A Dominican national unlawfully living in Salem, N.H., has pleaded guilty in federal court after stealing a U.S. citizen’s identity and collecting more than $300,000 in taxpayer-funded benefits. The case puts a spotlight on how identity theft and benefit fraud can fester for decades when systems fail and states won’t share data. It also shows that federal prosecutors are finally moving from talk to action—though action alone won’t fix the bigger problem.
Guilty plea and the scheme uncovered
Juan Felipe Chalas admitted he used a stolen identity going back to the 1990s to get U.S. passports and Massachusetts IDs and then to tap SNAP, Social Security disability and MassHealth benefits. Under the plea, Chalas agreed to pay about $304,932 in restitution and faces a one-year jail term followed by two years of supervised release. U.S. District Court Judge Leo T. Sorokin set sentencing for Sept. 8, 2026. The prosecution was led by Assistant U.S. Attorney Mark Grady and backed by a team of federal investigators from HSI, the SSA Office of Inspector General, USDA OIG, HHS OIG and the State Department’s Diplomatic Security Service.
Restitution and what it really means
The restitution numbers tell the hard truth. About $12,584 was tied to SNAP, $25,491 to Social Security disability and $266,857 to MassHealth. That adds up to more than $300,000 taken from taxpayers and funneled to someone who never had legal admission to the United States. A one-year jail term in a plea deal is better than nothing, but it’s not exactly the kind of deterrent that makes identity thieves lose sleep at night.

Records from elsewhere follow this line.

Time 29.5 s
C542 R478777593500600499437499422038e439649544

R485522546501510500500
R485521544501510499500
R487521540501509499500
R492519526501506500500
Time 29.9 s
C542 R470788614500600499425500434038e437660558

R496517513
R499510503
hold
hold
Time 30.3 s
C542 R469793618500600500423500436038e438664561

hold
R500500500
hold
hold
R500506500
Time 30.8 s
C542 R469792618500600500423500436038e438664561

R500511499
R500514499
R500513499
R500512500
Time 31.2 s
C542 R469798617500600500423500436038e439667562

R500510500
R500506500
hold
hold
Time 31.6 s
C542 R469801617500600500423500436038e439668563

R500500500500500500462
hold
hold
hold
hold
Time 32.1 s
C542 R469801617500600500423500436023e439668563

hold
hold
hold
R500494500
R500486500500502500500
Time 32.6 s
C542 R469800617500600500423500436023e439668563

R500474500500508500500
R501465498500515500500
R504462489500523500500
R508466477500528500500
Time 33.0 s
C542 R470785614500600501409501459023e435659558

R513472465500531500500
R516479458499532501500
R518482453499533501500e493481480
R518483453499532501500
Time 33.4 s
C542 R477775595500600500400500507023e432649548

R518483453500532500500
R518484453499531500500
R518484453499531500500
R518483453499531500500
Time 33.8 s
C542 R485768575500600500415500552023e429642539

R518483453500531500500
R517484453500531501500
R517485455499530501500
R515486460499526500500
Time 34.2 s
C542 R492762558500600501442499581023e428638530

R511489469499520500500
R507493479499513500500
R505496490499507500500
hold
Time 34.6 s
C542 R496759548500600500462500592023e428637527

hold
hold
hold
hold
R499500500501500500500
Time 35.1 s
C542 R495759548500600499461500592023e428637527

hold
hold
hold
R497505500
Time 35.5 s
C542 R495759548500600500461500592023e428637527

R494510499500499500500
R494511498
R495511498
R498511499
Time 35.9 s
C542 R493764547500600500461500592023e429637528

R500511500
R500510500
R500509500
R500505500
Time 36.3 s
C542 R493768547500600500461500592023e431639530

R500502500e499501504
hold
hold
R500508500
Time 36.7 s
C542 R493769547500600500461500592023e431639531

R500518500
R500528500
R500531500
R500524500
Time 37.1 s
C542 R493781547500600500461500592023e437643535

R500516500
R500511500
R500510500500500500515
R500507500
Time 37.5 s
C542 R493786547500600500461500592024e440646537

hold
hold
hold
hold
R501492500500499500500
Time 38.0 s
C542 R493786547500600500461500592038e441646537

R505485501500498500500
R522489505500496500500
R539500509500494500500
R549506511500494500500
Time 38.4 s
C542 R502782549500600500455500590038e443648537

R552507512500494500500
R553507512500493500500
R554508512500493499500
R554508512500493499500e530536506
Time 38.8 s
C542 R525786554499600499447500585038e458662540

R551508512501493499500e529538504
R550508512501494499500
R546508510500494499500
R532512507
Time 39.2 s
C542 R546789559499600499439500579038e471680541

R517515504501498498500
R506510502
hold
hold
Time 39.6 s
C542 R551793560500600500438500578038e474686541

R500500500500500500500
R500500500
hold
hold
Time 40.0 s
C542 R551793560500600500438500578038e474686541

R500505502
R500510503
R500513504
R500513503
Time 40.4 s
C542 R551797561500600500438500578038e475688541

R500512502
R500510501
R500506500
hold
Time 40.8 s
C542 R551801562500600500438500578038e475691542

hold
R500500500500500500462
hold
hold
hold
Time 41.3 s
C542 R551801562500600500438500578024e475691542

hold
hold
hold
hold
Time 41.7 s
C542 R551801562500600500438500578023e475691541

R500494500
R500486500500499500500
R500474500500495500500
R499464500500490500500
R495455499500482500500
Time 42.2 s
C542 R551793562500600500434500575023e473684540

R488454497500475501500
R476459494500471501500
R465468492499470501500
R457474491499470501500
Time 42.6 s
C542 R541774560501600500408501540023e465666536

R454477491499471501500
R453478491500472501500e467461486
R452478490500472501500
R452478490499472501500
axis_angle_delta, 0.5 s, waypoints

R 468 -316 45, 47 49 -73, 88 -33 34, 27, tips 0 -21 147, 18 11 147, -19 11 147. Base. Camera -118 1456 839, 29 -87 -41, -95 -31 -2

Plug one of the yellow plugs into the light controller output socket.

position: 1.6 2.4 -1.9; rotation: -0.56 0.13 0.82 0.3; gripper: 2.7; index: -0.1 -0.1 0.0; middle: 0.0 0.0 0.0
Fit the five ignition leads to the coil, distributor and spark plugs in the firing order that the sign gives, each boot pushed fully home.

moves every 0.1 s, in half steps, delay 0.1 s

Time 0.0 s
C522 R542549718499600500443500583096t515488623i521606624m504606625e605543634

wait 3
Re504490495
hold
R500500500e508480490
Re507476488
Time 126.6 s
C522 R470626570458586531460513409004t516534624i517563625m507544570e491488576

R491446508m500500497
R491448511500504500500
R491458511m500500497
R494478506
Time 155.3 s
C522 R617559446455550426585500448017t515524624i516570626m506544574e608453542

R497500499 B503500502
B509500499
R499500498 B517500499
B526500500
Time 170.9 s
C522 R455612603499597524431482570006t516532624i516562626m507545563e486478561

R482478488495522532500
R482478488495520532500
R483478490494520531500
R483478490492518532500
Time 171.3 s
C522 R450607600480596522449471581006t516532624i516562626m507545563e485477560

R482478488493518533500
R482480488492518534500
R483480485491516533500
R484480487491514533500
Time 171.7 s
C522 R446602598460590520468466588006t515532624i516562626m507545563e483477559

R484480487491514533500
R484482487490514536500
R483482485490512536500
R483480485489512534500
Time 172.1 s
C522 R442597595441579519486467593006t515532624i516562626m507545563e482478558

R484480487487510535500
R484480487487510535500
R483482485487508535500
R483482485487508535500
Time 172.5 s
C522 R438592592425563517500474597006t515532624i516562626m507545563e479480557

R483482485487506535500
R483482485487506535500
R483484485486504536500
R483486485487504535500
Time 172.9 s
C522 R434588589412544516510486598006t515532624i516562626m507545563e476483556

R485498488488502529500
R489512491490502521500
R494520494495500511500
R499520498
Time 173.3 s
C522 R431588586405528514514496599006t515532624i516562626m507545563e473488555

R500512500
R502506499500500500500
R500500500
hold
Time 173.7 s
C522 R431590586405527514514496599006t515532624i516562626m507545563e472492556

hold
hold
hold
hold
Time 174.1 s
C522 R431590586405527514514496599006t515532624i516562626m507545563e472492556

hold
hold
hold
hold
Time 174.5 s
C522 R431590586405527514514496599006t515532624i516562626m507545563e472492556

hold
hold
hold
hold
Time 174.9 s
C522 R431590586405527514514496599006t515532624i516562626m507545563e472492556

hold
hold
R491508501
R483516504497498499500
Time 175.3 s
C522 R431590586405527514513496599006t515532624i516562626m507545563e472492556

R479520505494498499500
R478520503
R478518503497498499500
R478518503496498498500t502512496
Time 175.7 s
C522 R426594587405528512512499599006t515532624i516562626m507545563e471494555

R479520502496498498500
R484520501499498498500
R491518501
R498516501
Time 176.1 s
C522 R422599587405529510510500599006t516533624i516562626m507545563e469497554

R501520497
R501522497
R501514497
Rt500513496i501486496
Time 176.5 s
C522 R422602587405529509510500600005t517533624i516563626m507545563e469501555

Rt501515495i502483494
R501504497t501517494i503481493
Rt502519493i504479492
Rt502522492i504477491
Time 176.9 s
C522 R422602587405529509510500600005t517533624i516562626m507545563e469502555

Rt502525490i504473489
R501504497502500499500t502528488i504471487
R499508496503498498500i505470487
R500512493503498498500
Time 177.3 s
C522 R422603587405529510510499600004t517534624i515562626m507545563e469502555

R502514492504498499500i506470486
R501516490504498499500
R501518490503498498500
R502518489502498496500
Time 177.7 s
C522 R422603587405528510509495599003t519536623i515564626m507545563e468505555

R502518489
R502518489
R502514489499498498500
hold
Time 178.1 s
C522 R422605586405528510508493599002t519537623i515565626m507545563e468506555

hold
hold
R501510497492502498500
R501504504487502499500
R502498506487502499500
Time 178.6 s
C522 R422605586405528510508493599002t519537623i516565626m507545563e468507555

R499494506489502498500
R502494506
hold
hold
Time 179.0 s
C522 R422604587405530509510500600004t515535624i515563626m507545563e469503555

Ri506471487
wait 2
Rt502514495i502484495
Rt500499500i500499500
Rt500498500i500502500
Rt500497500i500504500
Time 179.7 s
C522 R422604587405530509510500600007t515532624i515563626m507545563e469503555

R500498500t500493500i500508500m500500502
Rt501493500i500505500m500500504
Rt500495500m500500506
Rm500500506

Part of a larger enforcement push — and a surprising roadblock
This guilty plea is not an isolated headline; it’s part of a broader benefit-fraud crackdown out of the U.S. Attorney’s Office in Massachusetts. Prosecutors say nine people were charged earlier in the year in a sweep that found nearly $1 million in alleged thefts, and federal officials report nearly $9 million uncovered since December 2025. Yet here’s the rub: many states, including Massachusetts, have refused to share SNAP data with federal investigators. If you want to hide fraud, don’t worry—some bureaucrats have built the perfect cover story called “data privacy.”
Prosecute, prevent and stop the easy road for fraud
We should praise federal prosecutors for coordinating across agencies and for finally doing something other than issuing press releases. But prosecuting fraud after money is already gone is only half the job. We need stronger ID checks, mandatory data sharing for benefit programs across all states, and tougher consequences for those who steal identities and exploit the system. We also need border enforcement that prevents people who were never lawfully admitted from acquiring real documents to fake a life in government programs. Otherwise taxpayers will keep footing the bill while fraudsters treat fraud as a career choice.
This case should be a warning to lawmakers and state officials: stop making it easy for cheaters. Fix the holes in the system, share the data, and give prosecutors the tools—and the sentences—they need to deter future scams. Taxpayers deserve better than being a long-term funding source for fraudsters who hide behind stolen names and state secrecy.